The kidnapping captured the attention of a country of nearly 52 million people not only because soccer is the most popular sport but also because it stoked concerns about growing insecurity and whether the government was doing enough to stop it. In public appeals and marches in Mr. Díaz’s hometown, Colombians called for his father’s release.

The Colombian government, led by President Gustavo Petro, was negotiating a peace treaty with the ELN and a six-month ceasefire was to begin in August. But after the kidnapping of the elderly Mr. Díaz, Mr. Petro said that the ELN has committed an act that “goes against the peace process itself”.

After Mr. Díaz’s release, the Colombian peace commission negotiating with the ELN said the recent kidnapping had “thrown our talks into a critical situation” and called for all other people held captive to be released immediately.

ELN commander-in-chief Eliécer Herlinto Chamorro, known by his nom de guerre Antonio García, said this in a statement last week, as reported by local relationshipsthat the kidnapping of the elderly Mr. Díaz had been “a mistake” and called his son, 26, a symbol for Colombia.

The younger Mr. Díaz, known as Lucho, shone for his country’s national team. He went from playing for his local indigenous team to bigger clubs in Colombia, eventually landing at Liverpool in a contract reportedly worth more than $60 million. Mr. Díaz’s father was a talented amateur player from Barrancas and coached his son.

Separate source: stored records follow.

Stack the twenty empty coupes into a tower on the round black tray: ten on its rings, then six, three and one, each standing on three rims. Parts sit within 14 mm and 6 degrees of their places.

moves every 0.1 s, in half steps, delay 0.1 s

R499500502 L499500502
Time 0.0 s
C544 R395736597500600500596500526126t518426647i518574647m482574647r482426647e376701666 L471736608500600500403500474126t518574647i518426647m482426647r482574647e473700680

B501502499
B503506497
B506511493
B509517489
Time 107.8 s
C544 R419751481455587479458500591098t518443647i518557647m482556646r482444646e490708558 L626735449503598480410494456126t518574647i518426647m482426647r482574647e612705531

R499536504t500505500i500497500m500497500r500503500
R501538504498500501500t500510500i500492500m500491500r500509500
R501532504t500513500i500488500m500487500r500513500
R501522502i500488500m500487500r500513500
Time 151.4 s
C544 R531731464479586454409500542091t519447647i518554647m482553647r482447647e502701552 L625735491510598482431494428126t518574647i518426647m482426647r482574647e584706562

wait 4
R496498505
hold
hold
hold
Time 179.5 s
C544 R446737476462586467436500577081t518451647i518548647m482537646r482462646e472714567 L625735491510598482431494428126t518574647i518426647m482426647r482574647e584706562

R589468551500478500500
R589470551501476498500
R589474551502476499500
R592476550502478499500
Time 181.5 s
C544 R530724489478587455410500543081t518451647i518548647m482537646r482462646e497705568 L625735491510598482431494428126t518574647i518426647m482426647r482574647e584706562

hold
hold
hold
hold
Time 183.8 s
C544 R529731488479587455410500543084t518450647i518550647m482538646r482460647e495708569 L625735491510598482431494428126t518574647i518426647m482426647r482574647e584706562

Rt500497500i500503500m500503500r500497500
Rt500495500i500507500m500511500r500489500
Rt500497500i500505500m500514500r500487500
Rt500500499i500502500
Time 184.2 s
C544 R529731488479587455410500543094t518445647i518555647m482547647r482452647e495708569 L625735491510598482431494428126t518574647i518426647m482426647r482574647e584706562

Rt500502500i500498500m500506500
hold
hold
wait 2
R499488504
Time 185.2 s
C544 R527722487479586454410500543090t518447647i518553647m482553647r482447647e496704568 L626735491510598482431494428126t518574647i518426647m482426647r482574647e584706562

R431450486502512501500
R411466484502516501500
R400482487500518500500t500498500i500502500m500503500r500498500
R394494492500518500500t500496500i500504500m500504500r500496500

The Liverpool player missed the first match after his father’s abduction but returned to action on Sunday. After scoring a late equalizer in a 1-1 draw against Luton, he lifted his shirt to reveal a T-shirt reading “Freedom for Papa” in Spanish.

After the match, he asked for his father’s release.

“Every second, every minute, our anguish grows” he wrote in a statement. “My mother, my brothers and I are desperate, anguished and without words to describe what we are feeling. This suffering will only end when we get him home.”

On Thursday, Mr. Díaz received his wish.